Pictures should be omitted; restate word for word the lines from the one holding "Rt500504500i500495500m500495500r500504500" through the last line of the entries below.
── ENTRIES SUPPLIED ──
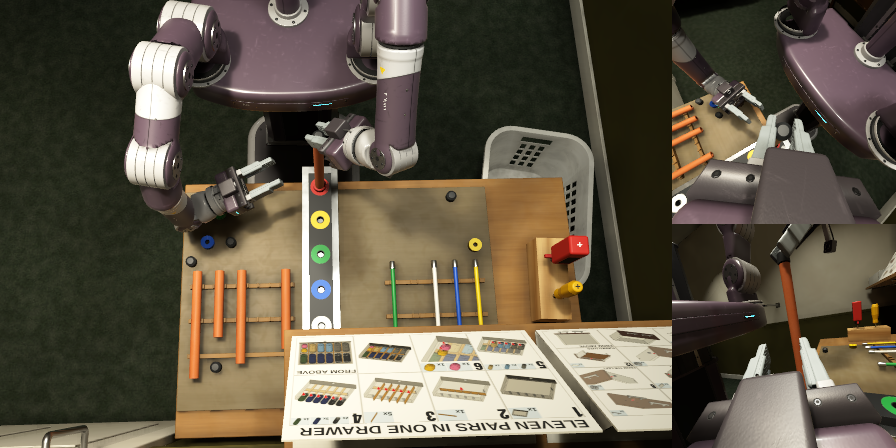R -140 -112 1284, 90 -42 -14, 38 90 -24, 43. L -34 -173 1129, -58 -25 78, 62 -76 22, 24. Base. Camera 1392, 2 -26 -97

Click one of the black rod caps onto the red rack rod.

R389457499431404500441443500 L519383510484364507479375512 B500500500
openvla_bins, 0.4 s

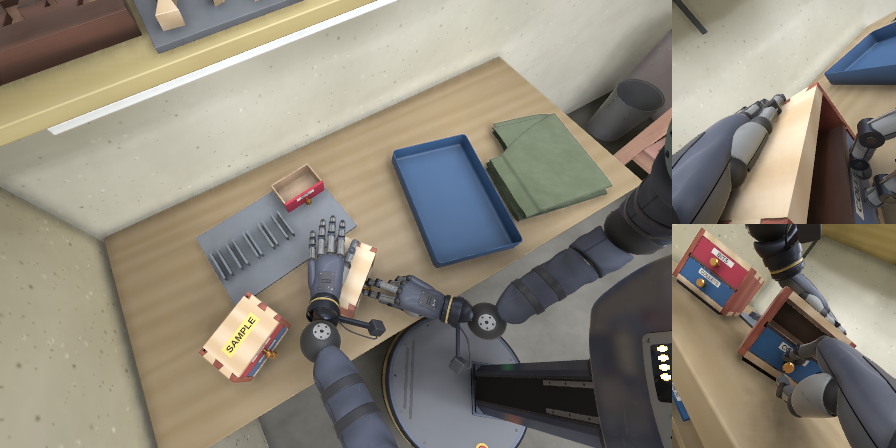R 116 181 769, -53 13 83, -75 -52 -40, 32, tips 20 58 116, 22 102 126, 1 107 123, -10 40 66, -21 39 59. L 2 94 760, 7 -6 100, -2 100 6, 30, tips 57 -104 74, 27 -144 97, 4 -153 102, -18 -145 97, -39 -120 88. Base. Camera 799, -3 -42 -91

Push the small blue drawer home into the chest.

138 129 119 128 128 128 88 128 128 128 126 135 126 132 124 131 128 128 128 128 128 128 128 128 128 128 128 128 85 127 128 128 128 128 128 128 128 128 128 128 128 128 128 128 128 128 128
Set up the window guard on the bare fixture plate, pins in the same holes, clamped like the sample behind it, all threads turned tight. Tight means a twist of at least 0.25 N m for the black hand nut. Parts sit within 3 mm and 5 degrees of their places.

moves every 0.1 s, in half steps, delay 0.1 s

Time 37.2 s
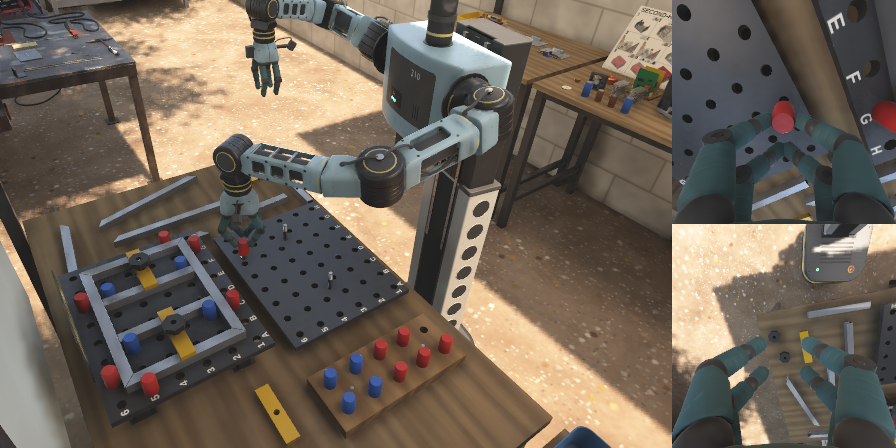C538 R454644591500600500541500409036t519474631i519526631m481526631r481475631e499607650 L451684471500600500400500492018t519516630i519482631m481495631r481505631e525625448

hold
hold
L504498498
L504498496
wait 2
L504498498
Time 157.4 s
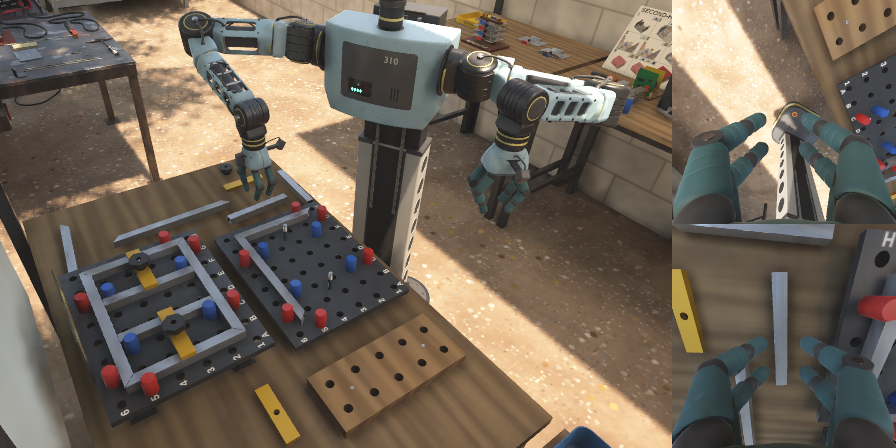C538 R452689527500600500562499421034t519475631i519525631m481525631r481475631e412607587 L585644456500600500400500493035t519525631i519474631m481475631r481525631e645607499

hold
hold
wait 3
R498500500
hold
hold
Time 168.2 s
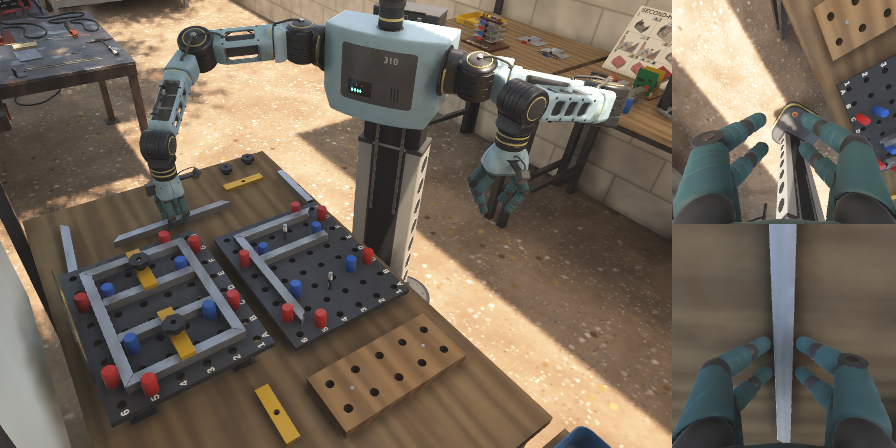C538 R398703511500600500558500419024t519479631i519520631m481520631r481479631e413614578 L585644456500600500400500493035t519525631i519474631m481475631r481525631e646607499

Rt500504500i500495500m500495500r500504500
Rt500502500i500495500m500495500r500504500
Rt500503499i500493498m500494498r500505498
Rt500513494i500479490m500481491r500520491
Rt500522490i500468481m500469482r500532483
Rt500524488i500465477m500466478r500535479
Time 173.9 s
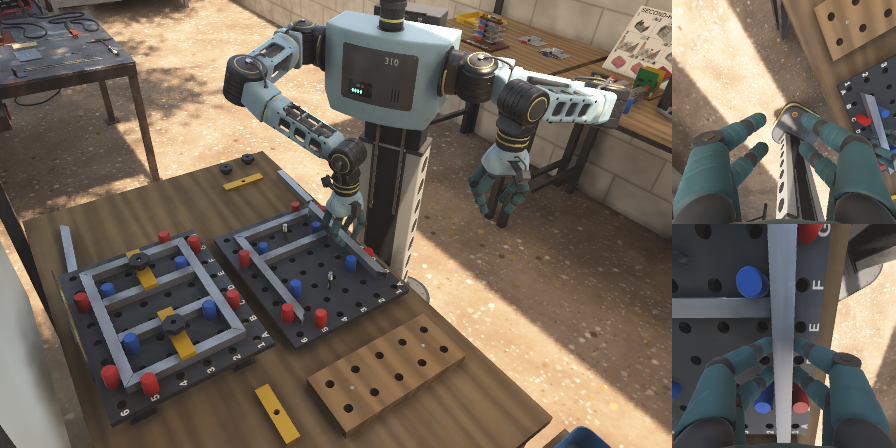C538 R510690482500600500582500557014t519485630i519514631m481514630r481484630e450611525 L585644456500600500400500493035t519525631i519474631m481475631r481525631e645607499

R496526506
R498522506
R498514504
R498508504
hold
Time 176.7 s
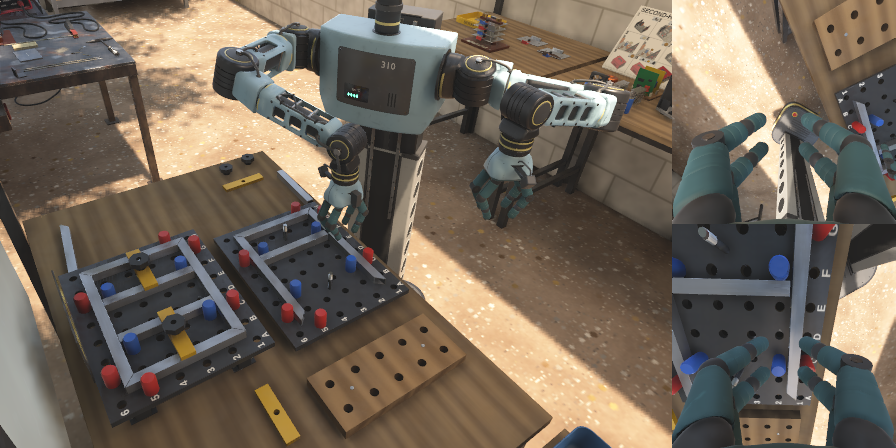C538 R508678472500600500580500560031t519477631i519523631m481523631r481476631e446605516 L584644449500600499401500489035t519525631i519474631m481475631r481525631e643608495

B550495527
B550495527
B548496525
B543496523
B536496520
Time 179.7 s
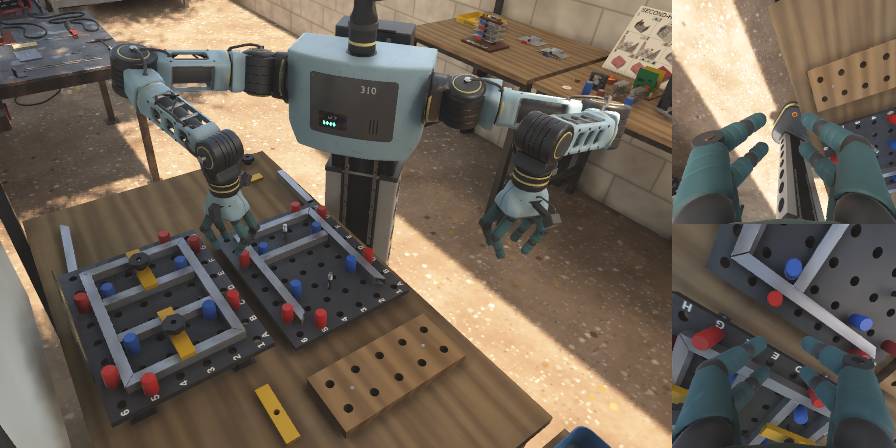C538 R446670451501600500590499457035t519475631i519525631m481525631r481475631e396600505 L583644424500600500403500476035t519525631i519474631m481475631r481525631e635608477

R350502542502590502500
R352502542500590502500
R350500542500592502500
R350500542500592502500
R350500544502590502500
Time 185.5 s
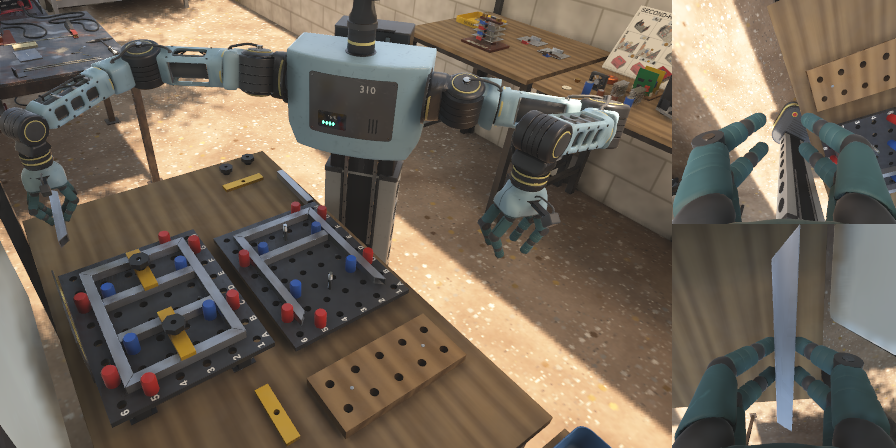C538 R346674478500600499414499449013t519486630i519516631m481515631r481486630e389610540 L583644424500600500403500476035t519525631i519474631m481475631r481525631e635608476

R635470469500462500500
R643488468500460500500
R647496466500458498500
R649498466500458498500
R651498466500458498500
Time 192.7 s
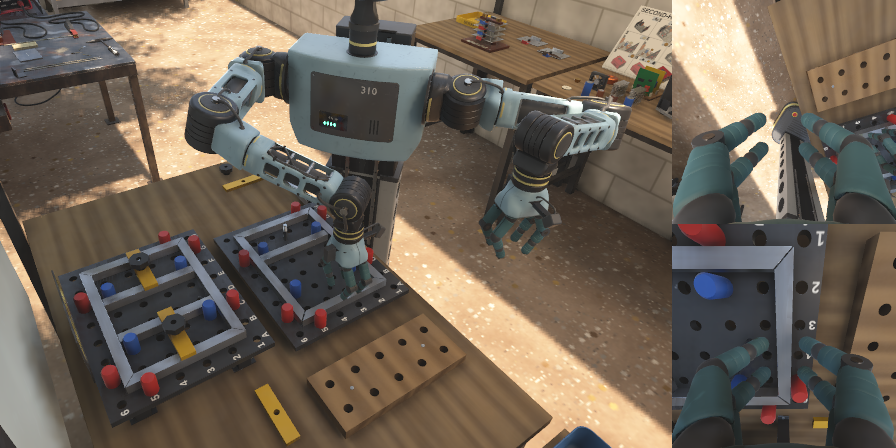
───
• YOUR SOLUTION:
Rt500504500i500495500m500495500r500504500
Rt500502500i500495500m500495500r500504500
Rt500503499i500493498m500494498r500505498
Rt500513494i500479490m500481491r500520491
Rt500522490i500468481m500469482r500532483
Rt500524488i500465477m500466478r500535479
Time 173.9 s
C538 R510690482500600500582500557014t519485630i519514631m481514630r481484630e450611525 L585644456500600500400500493035t519525631i519474631m481475631r481525631e645607499

R496526506
R498522506
R498514504
R498508504
hold
Time 176.7 s
C538 R508678472500600500580500560031t519477631i519523631m481523631r481476631e446605516 L584644449500600499401500489035t519525631i519474631m481475631r481525631e643608495

B550495527
B550495527
B548496525
B543496523
B536496520
Time 179.7 s
C538 R446670451501600500590499457035t519475631i519525631m481525631r481475631e396600505 L583644424500600500403500476035t519525631i519474631m481475631r481525631e635608477

R350502542502590502500
R352502542500590502500
R350500542500592502500
R350500542500592502500
R350500544502590502500
Time 185.5 s
C538 R346674478500600499414499449013t519486630i519516631m481515631r481486630e389610540 L583644424500600500403500476035t519525631i519474631m481475631r481525631e635608476

R635470469500462500500
R643488468500460500500
R647496466500458498500
R649498466500458498500
R651498466500458498500
Time 192.7 s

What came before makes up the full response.